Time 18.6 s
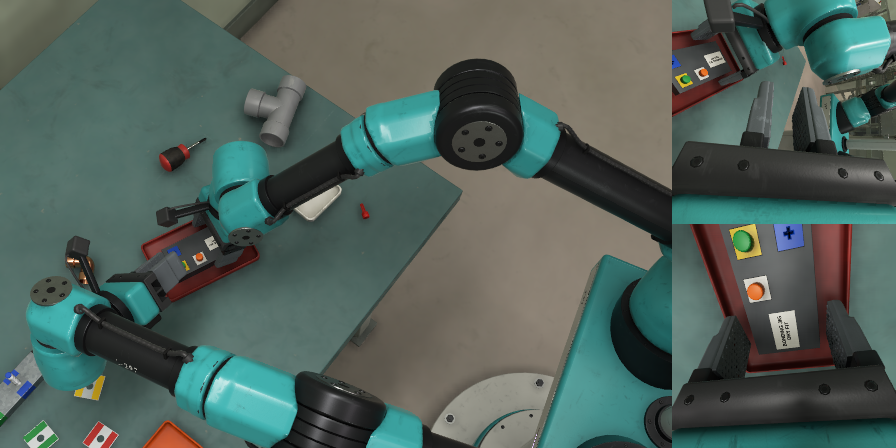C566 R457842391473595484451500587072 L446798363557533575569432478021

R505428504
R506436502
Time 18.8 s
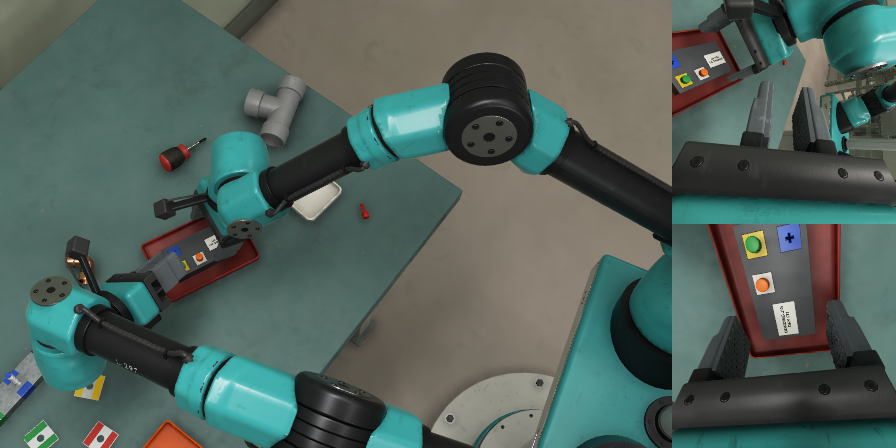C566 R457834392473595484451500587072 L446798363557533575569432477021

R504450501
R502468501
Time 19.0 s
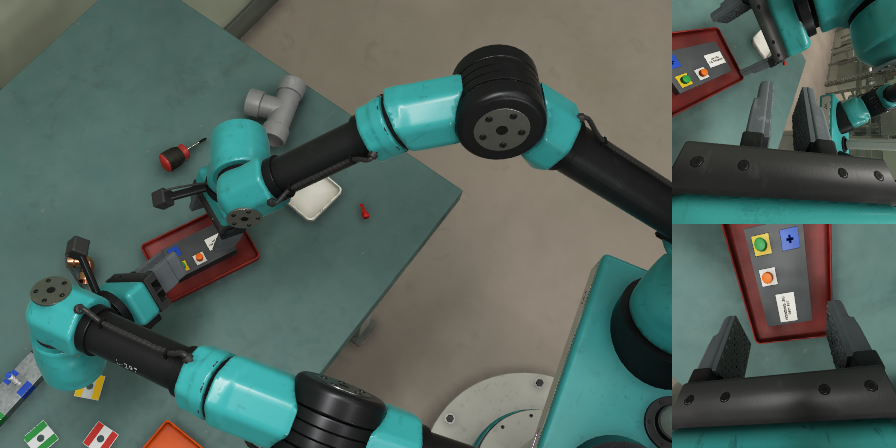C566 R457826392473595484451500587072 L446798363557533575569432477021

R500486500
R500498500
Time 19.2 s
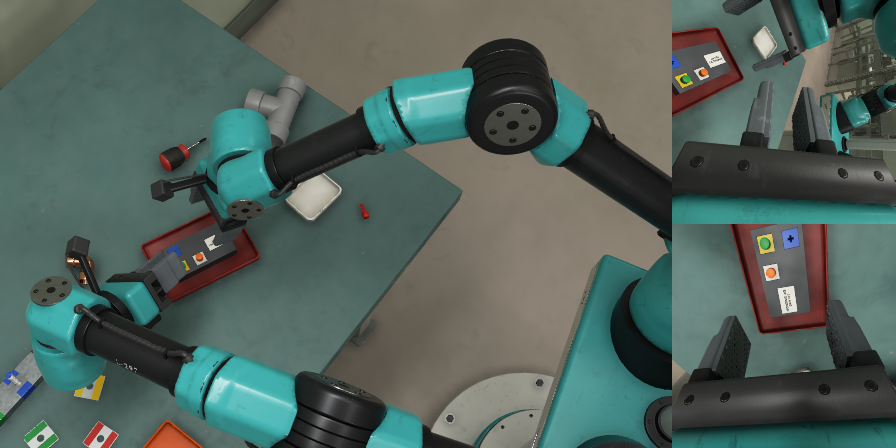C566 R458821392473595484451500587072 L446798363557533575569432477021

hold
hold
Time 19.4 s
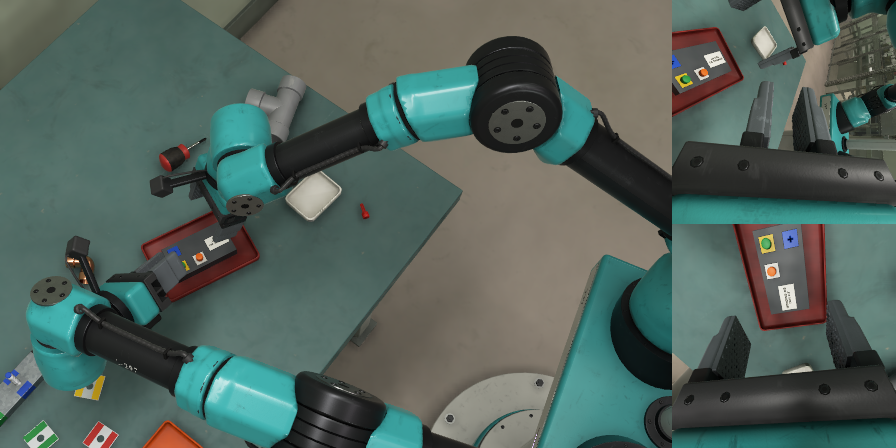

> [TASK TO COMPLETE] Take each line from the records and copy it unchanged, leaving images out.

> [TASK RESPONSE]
Time 18.6 s
C566 R457842391473595484451500587072 L446798363557533575569432478021

R505428504
R506436502
Time 18.8 s
C566 R457834392473595484451500587072 L446798363557533575569432477021

R504450501
R502468501
Time 19.0 s
C566 R457826392473595484451500587072 L446798363557533575569432477021

R500486500
R500498500
Time 19.2 s
C566 R458821392473595484451500587072 L446798363557533575569432477021

hold
hold
Time 19.4 s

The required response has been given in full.